Même enfant, Benny est un nerd ; à l’école, il a toujours la main dans son pantalon pendant qu’il regarde avec convoitise la personne assise à côté de lui. L’illustratrice canado-yougoslave Nina Bunjevac, 46 ans, dans son roman graphique « Béziména » voit toujours le monde du point de vue d’un tueur en série obsessionnel. Des aspects surréalistes et des motifs de contes de fées côtoient des images dures de cadavres de filles. Dans la postface, Bunjevac aborde ses propres expériences de violence sexuelle, racontant, entre autres, comment une école Une amie en Serbie a présenté des filles à un pédophile ; dans des vidéos, il a documenté ses attaques. Bunjevac a pu s’échapper à temps, mais certains de ses amis n’ont pas pu le faire.

Elle décrit le déclin moral avant la guerre des Balkans, lorsque les auteurs restaient impunis. Cependant, on se demande pourquoi l’auteur n’a pas raconté cette histoire précise. Aussi fascinante que soit l’imagerie cinématographique de sa bande dessinée « Relating », elle utilise toujours un voyeurisme qui laisse perplexe. L’approche consistant à vouloir comprendre les auteurs se retrouve déjà dans les œuvres antérieures, plus différenciées, de l’artiste. Dans son chef-d’œuvre « Patrie », Bunjevac évoque la vie de son père, caractérisée par des agressions physiques – et la question complexe de savoir si la violence subie conduit inévitablement les victimes à la transmettre. Ou pouvoir se libérer du cercle vicieux.

Michael Büsselberg (éd.) : Vous voulez nous le dire. Dix chansons de Tocotronic (Ventil Verlag)
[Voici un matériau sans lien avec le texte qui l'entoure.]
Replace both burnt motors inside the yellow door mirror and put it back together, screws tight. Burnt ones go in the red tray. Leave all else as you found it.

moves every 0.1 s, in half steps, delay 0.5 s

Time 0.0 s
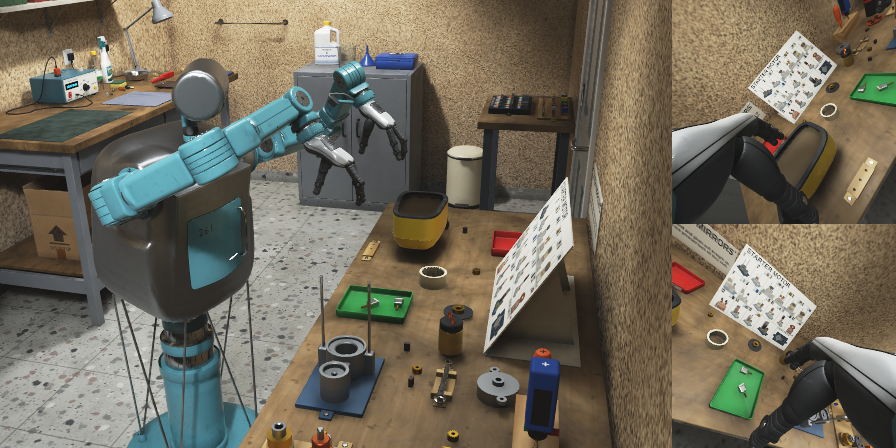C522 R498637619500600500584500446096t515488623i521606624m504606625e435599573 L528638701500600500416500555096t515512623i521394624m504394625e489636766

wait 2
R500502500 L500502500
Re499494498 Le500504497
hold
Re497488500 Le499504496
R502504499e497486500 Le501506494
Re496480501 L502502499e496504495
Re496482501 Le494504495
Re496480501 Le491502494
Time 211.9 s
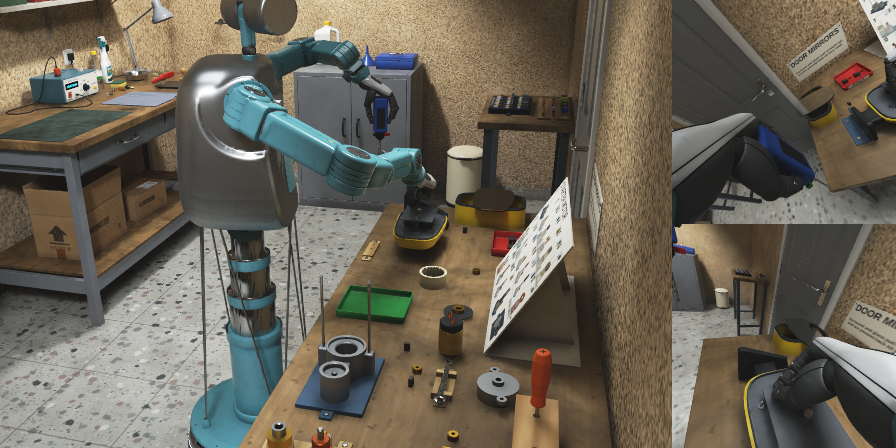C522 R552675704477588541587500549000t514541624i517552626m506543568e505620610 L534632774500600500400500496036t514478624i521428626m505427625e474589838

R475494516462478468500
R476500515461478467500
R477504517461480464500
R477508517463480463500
Abandonnez-vous maintenant ! L’attitude face à la vie dans les premières années du 21e siècle était dynamique : les gens se tournaient vers un avenir prometteur. Le groupe de rock indépendant hambourgeois Tocotronic a vu les choses différemment et a présenté une contre-proposition avec son huitième album studio en 2007. La chanson titulaire « Capitulation » célébrait la beauté de l’échec. Avec son attitude contestataire très particulière, le groupe fondé en 1993 était en avance sur son temps. Il y en a désormais un sous le titre « Vous voulez nous le dire ». Bande dessinée est apparu dans lequel dix chansons de Tocotronic ont été transformées en nouvelles par autant d’illustrateurs. Dans « Capitulation », divers animaux et une silhouette humaine très mince se réunissent lors d’un pique-nique dans la forêt (illustration : Anna Haifisch). La chanson « Attends-moi au fond de la piscine », publiée en 2013, offre des vues d’un lieu négligé dans la version de Julia Bernhard Appartement unique dans lequel la nature envahit de plus en plus – et à la fin un nouvel amour queer émerge. Dans « Let There Be Rock » de l’album « KOOK » (1999), une fille ratée retourne vivre chez ses parents dans la petite ville. Pour chaque chanson, le chanteur de Tocotronic Dirk von Lowtzow explique comment elle est née et ce qu’il veut raconter. Au fait, il y a un morceau bonus Bande dessinée du batteur Arne Zank, qui parle des vestes d’entraînement emblématiques du groupe – et de la façon dont ils ont fait connaissance.